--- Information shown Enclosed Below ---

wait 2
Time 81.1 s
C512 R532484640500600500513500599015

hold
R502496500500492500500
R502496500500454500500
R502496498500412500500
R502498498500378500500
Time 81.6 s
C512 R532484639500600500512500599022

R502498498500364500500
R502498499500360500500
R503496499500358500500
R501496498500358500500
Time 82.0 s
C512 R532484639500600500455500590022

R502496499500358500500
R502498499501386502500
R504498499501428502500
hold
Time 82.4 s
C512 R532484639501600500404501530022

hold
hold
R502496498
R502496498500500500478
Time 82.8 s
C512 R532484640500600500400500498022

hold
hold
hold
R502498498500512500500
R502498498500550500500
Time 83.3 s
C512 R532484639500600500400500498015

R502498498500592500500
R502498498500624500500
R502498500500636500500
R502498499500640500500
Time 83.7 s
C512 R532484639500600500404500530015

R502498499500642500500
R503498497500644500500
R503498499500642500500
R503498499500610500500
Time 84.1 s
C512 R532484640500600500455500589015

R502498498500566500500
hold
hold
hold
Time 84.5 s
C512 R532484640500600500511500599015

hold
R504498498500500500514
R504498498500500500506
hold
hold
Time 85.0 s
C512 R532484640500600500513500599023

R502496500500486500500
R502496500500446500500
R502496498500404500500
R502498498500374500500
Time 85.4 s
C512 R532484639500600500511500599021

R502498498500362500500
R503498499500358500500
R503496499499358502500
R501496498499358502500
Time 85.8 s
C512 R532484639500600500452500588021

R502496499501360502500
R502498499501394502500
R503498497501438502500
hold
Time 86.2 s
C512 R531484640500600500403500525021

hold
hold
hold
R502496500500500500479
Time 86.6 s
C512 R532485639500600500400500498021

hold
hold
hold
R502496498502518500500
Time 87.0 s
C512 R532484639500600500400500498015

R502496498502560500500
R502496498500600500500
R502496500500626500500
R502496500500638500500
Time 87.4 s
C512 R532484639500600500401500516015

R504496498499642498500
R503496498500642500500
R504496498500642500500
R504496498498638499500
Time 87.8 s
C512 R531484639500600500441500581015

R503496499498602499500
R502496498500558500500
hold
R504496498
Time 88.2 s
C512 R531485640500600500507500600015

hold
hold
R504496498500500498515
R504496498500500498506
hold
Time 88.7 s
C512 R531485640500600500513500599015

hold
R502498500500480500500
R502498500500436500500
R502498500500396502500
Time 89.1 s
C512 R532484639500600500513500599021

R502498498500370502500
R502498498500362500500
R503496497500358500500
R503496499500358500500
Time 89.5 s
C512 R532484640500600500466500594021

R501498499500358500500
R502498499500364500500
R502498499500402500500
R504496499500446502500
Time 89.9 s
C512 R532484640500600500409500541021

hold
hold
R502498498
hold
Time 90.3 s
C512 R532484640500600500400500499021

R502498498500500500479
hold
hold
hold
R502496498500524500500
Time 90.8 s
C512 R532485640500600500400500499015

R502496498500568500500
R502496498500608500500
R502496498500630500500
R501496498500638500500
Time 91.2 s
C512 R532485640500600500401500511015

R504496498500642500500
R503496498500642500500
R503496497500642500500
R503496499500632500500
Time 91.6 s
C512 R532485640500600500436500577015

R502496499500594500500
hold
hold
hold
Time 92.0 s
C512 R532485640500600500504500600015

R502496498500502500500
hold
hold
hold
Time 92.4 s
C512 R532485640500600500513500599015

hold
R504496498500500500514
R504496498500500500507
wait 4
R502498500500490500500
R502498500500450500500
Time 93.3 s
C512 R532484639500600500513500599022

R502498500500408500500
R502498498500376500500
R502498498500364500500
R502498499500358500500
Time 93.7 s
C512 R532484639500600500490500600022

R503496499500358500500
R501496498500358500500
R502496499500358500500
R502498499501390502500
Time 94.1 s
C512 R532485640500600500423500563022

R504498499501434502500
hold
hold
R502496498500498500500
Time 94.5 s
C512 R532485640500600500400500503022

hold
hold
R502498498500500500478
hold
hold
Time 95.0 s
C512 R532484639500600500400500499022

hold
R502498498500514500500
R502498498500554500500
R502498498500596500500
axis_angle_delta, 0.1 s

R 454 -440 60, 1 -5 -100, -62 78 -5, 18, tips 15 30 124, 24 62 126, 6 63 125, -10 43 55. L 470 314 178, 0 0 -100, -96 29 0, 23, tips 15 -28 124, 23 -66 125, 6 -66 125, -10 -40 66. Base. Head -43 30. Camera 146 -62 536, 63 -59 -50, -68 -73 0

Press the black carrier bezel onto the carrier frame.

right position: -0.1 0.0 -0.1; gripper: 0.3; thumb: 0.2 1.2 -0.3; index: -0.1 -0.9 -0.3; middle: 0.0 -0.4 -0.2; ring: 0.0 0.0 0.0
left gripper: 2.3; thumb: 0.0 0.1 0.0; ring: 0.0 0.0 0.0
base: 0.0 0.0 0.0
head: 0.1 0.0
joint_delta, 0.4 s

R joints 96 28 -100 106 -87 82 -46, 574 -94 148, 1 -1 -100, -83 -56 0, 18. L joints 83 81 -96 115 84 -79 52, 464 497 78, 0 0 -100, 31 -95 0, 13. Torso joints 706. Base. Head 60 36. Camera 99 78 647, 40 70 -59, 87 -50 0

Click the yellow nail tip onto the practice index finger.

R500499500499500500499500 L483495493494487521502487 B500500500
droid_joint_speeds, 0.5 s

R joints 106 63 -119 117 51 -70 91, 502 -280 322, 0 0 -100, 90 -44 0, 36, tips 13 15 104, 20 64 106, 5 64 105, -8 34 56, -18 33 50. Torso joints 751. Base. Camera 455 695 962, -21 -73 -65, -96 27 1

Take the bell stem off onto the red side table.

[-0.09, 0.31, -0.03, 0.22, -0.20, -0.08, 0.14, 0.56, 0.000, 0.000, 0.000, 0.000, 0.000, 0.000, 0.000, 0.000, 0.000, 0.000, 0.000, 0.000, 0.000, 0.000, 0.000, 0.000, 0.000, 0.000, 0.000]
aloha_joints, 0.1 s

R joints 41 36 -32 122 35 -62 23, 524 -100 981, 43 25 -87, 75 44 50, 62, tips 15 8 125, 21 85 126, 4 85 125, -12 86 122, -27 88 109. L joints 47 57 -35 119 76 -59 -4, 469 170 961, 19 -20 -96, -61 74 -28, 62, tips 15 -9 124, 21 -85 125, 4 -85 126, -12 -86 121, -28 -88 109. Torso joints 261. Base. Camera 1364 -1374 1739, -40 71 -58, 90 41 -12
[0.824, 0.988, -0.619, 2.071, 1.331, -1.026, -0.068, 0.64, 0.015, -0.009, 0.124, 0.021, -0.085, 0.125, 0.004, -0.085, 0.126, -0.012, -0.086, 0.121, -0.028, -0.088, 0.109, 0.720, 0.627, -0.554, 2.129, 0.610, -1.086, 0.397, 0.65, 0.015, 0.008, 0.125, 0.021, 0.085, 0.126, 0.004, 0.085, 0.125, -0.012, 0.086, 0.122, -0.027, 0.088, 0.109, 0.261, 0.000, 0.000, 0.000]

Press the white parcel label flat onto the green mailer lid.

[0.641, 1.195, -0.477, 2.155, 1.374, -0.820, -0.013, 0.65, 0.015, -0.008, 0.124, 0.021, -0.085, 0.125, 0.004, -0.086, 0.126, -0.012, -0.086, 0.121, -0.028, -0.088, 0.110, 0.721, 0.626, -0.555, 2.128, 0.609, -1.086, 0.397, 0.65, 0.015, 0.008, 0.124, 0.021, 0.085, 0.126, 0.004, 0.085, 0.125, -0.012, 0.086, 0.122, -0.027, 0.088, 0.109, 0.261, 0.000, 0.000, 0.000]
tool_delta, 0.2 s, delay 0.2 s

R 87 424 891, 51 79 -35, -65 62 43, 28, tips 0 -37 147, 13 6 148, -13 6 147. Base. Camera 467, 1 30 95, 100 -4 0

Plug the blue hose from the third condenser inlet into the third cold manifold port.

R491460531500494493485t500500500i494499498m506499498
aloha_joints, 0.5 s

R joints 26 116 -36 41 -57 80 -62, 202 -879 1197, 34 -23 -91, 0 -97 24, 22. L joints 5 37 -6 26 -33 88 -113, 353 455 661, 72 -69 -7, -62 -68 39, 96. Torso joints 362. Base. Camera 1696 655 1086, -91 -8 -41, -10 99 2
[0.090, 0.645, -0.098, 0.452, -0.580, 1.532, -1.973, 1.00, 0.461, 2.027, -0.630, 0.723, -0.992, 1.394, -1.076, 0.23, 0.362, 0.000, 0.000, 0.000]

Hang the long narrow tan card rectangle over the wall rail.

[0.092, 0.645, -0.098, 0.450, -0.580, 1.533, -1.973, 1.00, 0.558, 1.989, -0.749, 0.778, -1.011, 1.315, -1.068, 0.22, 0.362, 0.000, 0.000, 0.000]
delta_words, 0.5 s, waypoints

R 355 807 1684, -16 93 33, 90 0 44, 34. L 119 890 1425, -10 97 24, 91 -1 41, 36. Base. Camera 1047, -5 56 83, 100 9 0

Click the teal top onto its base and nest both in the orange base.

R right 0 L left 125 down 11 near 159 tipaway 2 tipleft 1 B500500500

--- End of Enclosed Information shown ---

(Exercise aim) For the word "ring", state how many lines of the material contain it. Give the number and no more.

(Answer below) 2